O Jornal da USP no Ar conversou sobre a disbiose com o doutor Ricardo Barbuti, do Departamento de Gastroenterologia do Hospital das Clínicas (HC) da Faculdade de Medicina da USP (FMUSP). Ele ressalta o porquê da atenção médica se voltar ao tema: “Nos últimos dez anos  esse assunto virou de interesse dos médicos e profissões relacionadas com isso. O número de pesquisas sobre o tema teve um aumento exponencial.  A microbiota no nosso intestino começa a ser criada dentro do útero da nossas mães. Elas começam passar para a gente bactérias, vírus, que vão entrando no intestino”. Barbuti explica também a diferença entre o contato com esses microrganismos e os diferentes partos, justificando o incentivo aos partos normais, pois, nesse caso, a criança tem familiaridade com bactérias do útero. “No parto cesariana, vai entrar em contato com bactérias da pele da mãe e do próprio hospital onde é feito o parto”.

Arte sobre foto Wikimedia Commons

Como a microbiota se desenvolve completamente nos três primeiros anos de vida, tudo que permeia o crescimento saudável causa consequências para toda a vida. “Se essa criança não se amamentar, não nasce de parto normal e usa muito antibióticos, a microbiota, a partir daí, já fica desequilibrada. Isso pode levar a um risco de doenças tanto intestinais quanto extraintestinais”, completa Barbuti. Enquanto adulto, pode-se alterar a microbiota e causar problemas devido a uma série de costumes, por exemplo, o uso de antibióticos. Ele explica que é possível tratar com suplementação probiótica, transplante de fezes e, principalmente, através de dieta. “Qualquer modificação que você faça na sua dieta pode causar um desequilíbrio, seja para o bem ou para o mal”, afirma o especialista.

O especialista explica que o intestino tem um mecanismo próprio de funcionamento. “A gente tem scanners no nosso intestino, que são capazes de reconhecer toda e qualquer bactéria que nós temos. Uma vez que eles percebam que não existe um equilíbrio entre as bactérias boas e as ruins, a informação é repassada ao sistema nervoso central, que vai modular e filtrar a informação e mandar uma resposta, alterando todos os sistemas do organismo.” Barbuti ainda revela que, por conta disso, há problemas com células que coordenam o sistema imunológico, levando a resfriados.
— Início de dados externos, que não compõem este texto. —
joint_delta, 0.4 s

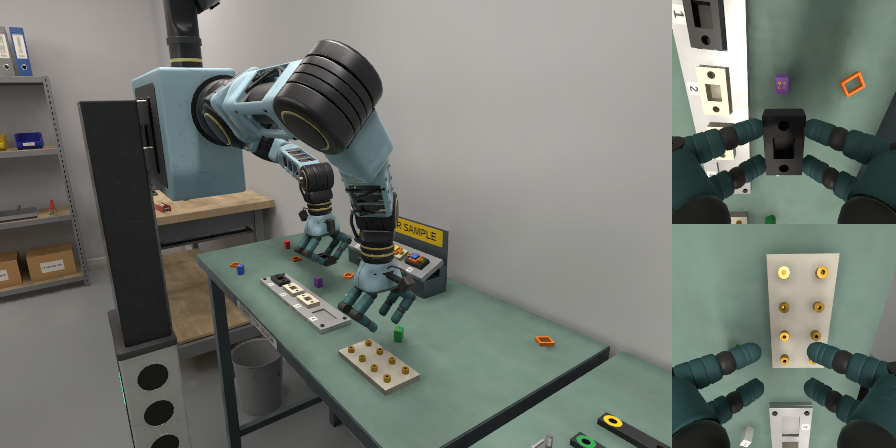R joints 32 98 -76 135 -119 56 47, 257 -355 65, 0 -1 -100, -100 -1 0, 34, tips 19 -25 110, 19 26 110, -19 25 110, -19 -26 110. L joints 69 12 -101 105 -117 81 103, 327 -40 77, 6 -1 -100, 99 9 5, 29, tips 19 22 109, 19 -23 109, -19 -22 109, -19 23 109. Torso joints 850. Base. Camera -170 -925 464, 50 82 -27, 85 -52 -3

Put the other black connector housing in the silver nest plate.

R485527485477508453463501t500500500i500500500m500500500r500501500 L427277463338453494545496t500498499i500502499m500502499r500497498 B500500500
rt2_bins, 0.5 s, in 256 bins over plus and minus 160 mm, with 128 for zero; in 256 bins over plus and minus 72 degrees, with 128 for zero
Em outros casos, levam a problemas com a saúde mental. “Indivíduos deprimidos têm bactérias diferentes no intestino do que indivíduos não deprimidos. Esquizofrênicos e autistas também. Existem probióticos estritamente formulados para tratar depressão e ansiedade, entre outros.”

Algumas formas de manter a microbiota saudável são, além da questão do parto e amamentação, usar remédios, como os antibióticos, com prescrição e controle, manter atividades físicas e uma dieta equilibrada. E, como bem explica Barbuti, ir ao médico ao menor sinal de mudança. “Sempre que tiver algo diferente na saúde, ao invés de se automedicar, procure um médico para que ele possa orientar de forma adequada.”